We weren’t particularly familiar with the line we were now very much in. This being our first outing to the place, we had no idea where the next exit was, or even if there was one. Added was the pressure of finding workers and/or trains, and also the added hazard of the Mossos being determined to find us. We made a snap decision to not cross the station, since there were likely some people at a desk somewhere now trying to find a glimpse of us on the cameras to see if they could find out where we were headed.
After some walking the tunnel had changed it’s angle which meant we didn’t have a clear view in either direction. We had to pass this section quickly and get to a point where we had a clear enough view behind us to know if someone was coming. The same out front. We stuck together, each a little too concerned to talk. Aside the odd ‘don’t worry’ from our seasoned veteran we were utterly silent, except for the odd kick of a stone which was promptly followed by some hushes and whispers to shut the fuck up.

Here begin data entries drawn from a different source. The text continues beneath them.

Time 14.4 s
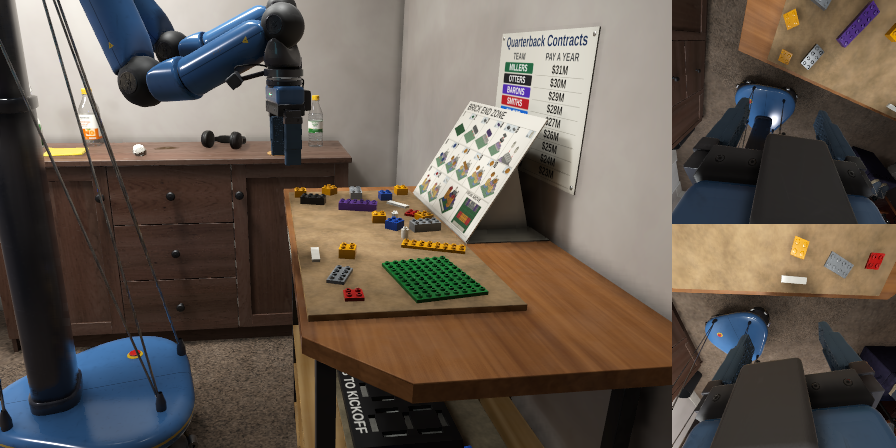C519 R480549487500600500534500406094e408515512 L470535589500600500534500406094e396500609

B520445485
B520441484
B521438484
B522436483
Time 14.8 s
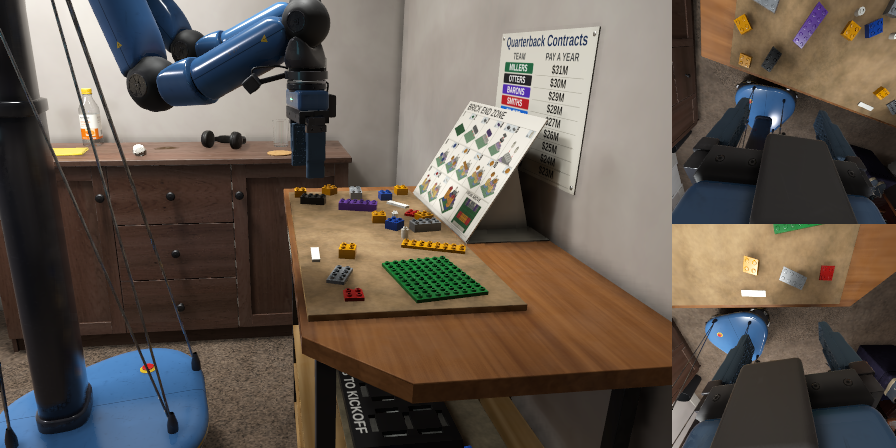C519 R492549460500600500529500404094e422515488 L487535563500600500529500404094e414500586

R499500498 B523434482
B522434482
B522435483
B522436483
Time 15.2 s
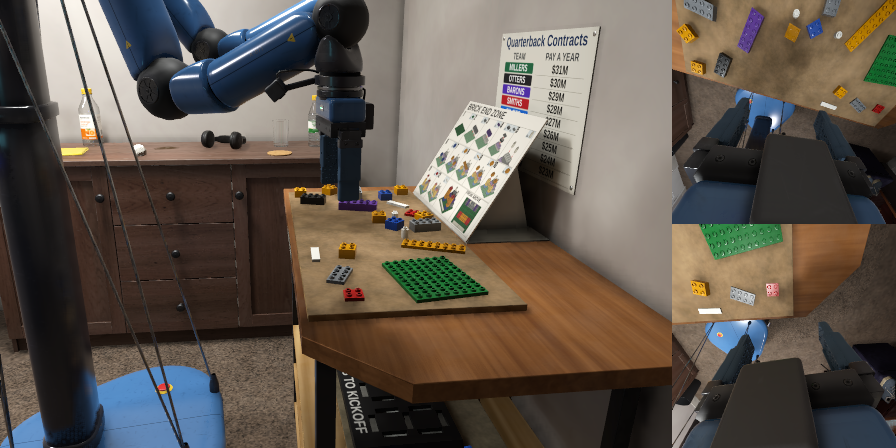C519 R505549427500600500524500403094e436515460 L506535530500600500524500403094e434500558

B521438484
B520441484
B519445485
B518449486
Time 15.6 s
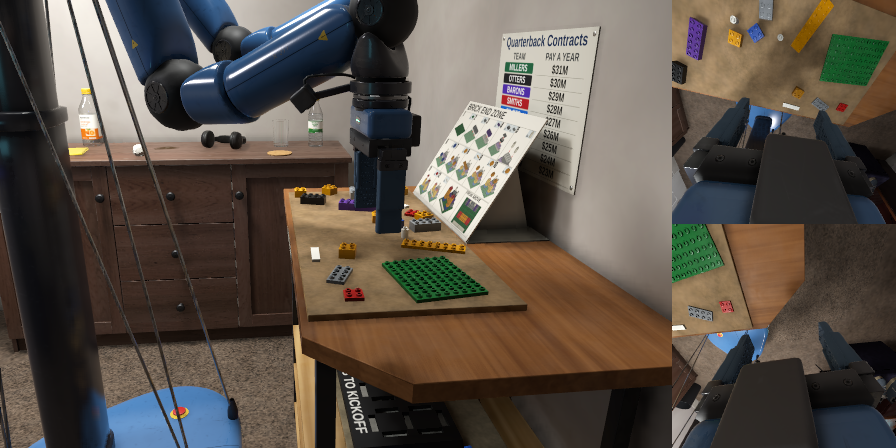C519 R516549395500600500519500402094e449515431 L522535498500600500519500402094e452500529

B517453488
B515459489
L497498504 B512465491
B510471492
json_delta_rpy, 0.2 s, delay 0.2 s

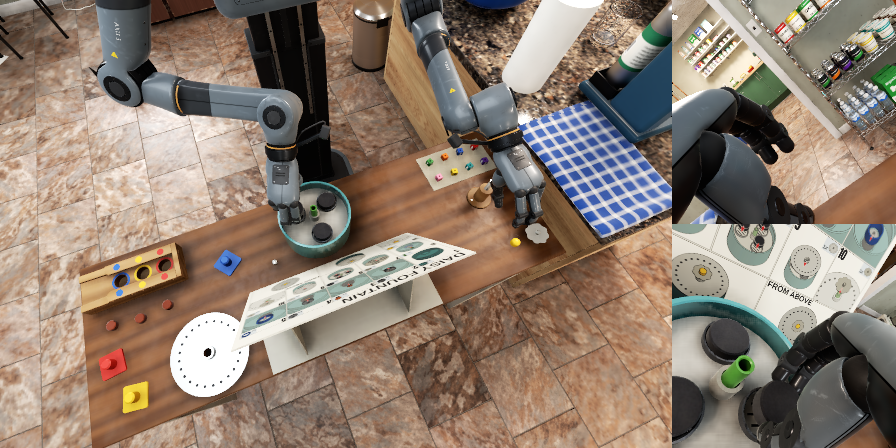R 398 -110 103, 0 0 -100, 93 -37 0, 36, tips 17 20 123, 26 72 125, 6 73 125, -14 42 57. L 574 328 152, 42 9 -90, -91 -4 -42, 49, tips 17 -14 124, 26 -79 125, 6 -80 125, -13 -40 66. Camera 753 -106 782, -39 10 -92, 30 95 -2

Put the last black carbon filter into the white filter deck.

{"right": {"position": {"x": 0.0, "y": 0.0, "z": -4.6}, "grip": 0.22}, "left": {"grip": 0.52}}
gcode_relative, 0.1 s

Inevitably, we arrived to a station approach. The whole group slowed together while we listened out for any tell-tale noises of people waiting in the wings on the platform. Slowly we each raised our hood, picked up a handful of ballast and held our breath. As we moved silently through the station, heads dipped enough to hide our faces from the CCTV but raised enough to see our periphery, you could almost cut the tension in the atmosphere. There are few occasions where walking the tunnels causes the type of group reaction we were now feeling. This was certainly a justified one. We passed through the station in about thirty seconds, although it felt like about five minutes and as we crossed back out of the station void we all exhaled, dropped our shoulders a little and began to relax a touch. Even though our main challenge was likely now over, we still had to find a way out, the police still knew we were down here, and with each minute that went past the chances of whichever exit we were going to find being watched grew exponentially.

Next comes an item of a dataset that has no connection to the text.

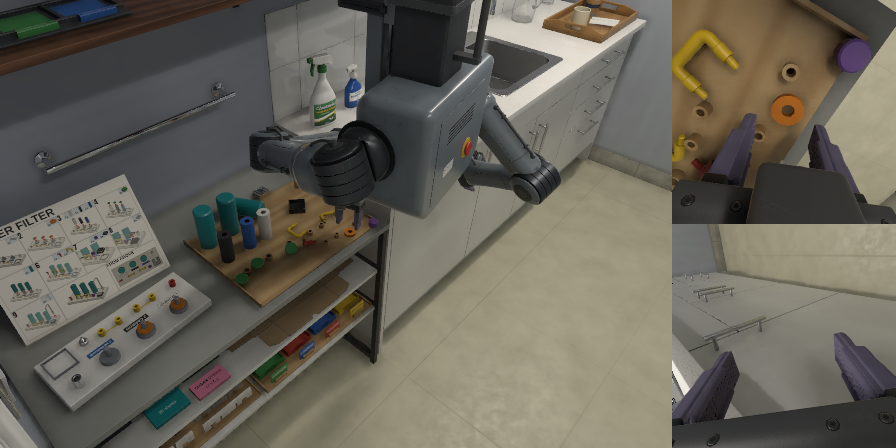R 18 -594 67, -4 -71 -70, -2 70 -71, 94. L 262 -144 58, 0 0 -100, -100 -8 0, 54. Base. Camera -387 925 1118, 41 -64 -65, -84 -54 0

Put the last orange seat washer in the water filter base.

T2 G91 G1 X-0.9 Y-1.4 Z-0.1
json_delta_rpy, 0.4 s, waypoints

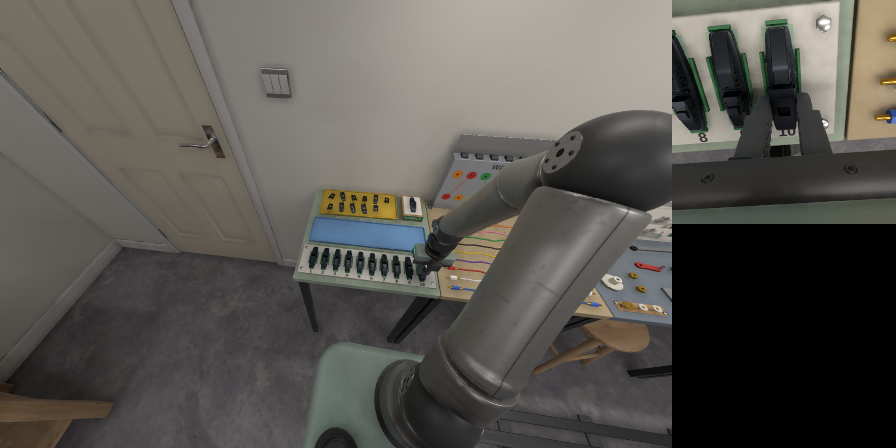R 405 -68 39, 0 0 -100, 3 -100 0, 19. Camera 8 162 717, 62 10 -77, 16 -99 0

We could hear the rush of a fan in front of us. Thank fuck for that. Now, the lights in the tunnels can make it difficult to see where exactly the opening is, but we could hear from the volume that it must be no more than 100m or so in front. As we expected, we reached a ladder and climbed. As the air got cooler, we could almost taste the flavour of victory. Alas, this time it was not to be and the vent shaft we’d climbed stopped dead and went no further. We descended and continued.

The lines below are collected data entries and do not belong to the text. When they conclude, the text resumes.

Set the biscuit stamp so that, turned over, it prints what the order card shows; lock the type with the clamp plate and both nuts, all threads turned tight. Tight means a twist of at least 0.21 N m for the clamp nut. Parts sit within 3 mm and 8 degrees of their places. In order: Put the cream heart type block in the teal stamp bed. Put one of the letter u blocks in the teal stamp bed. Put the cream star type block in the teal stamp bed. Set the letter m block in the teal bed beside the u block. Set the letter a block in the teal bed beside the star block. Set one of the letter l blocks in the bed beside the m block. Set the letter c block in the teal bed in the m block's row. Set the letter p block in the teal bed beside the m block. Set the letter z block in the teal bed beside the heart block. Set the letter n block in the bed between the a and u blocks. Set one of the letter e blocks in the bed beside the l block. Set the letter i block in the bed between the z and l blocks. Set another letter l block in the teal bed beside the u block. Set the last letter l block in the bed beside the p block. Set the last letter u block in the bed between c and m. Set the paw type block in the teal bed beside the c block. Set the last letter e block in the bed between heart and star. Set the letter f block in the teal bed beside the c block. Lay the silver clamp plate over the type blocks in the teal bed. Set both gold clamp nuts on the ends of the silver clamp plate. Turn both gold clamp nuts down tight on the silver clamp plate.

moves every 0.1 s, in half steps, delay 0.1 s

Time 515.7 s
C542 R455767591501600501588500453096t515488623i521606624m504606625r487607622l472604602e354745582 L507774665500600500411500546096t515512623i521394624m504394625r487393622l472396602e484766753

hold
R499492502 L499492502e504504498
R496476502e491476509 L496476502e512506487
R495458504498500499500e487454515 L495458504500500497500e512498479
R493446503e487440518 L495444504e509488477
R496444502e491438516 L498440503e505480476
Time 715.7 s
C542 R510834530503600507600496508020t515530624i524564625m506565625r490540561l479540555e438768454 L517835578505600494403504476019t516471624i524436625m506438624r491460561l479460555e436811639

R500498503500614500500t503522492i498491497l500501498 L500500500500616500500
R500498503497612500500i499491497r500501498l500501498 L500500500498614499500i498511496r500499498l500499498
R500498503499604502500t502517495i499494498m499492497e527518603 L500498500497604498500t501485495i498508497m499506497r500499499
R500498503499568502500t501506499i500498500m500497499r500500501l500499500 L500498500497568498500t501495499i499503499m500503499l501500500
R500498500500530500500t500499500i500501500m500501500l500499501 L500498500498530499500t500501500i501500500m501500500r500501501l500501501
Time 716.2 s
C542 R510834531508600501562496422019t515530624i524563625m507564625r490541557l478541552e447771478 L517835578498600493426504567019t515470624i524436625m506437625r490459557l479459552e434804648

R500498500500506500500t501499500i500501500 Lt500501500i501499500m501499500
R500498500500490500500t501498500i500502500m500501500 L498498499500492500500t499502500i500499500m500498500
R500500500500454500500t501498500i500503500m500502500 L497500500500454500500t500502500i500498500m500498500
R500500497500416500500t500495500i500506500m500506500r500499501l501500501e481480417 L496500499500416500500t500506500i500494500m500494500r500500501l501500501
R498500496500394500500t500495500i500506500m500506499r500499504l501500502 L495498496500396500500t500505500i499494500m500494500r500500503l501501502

As we reached a second vent a comforting array of tags told us that this one was likely open. With this Steve sat down and someone took out a cigarette as he told us all to chill out and not worry. The worst wasn’t quite over, but he was determined we’d be alright. Maybe I should learn to listen to him instead of imagining the three hundred scenarios where we all get arrested in moments such as these. After we had smoked and ‘relaxed’ (none of us had really done any relaxing), we climbed up to the surface vent housing and were greeted by the cool night air rushing in. We made sure our bags were packed up, opened the hatch and climbed out. RIGHT OUTSIDE A
In the same way our venture into the system had started, it ended. Bewildered onlookers asking us what the fuck was going, as we ignored them and headed off to find some beer. On the way we recounted a story from earlier that day that will at some time find it’s way on to these pages, if I can ever think of the appropriate words and sentences to convey it that people will even believe.